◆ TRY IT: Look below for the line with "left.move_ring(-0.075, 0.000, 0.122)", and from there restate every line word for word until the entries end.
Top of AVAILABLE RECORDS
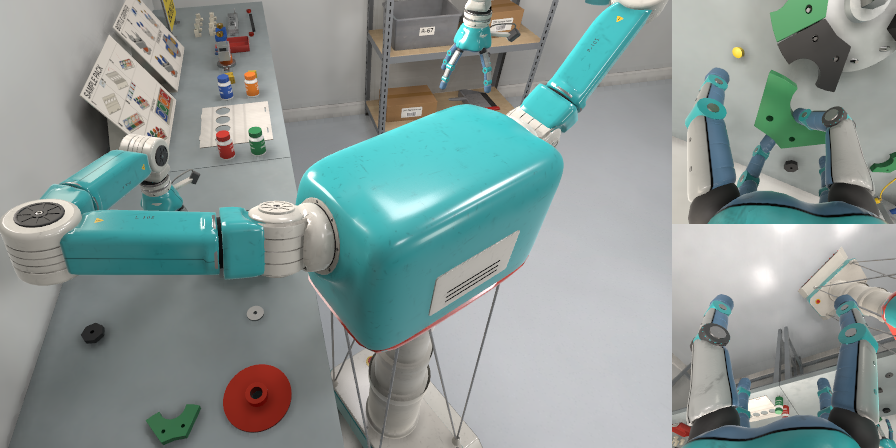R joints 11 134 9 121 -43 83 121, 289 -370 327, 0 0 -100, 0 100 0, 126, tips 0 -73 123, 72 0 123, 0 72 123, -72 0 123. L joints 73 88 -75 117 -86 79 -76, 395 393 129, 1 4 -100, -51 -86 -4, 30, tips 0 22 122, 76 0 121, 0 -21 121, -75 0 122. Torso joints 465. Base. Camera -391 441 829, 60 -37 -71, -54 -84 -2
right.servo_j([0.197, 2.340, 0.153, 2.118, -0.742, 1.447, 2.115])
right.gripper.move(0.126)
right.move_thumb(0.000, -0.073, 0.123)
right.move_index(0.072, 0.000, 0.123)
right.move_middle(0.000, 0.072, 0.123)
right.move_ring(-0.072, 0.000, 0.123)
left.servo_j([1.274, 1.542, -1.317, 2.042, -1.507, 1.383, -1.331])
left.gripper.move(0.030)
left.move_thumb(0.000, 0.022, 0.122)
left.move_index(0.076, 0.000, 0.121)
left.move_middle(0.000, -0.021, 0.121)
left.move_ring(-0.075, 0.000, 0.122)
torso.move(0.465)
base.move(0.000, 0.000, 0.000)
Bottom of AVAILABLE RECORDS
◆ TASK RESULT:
left.move_ring(-0.075, 0.000, 0.122)
torso.move(0.465)
base.move(0.000, 0.000, 0.000)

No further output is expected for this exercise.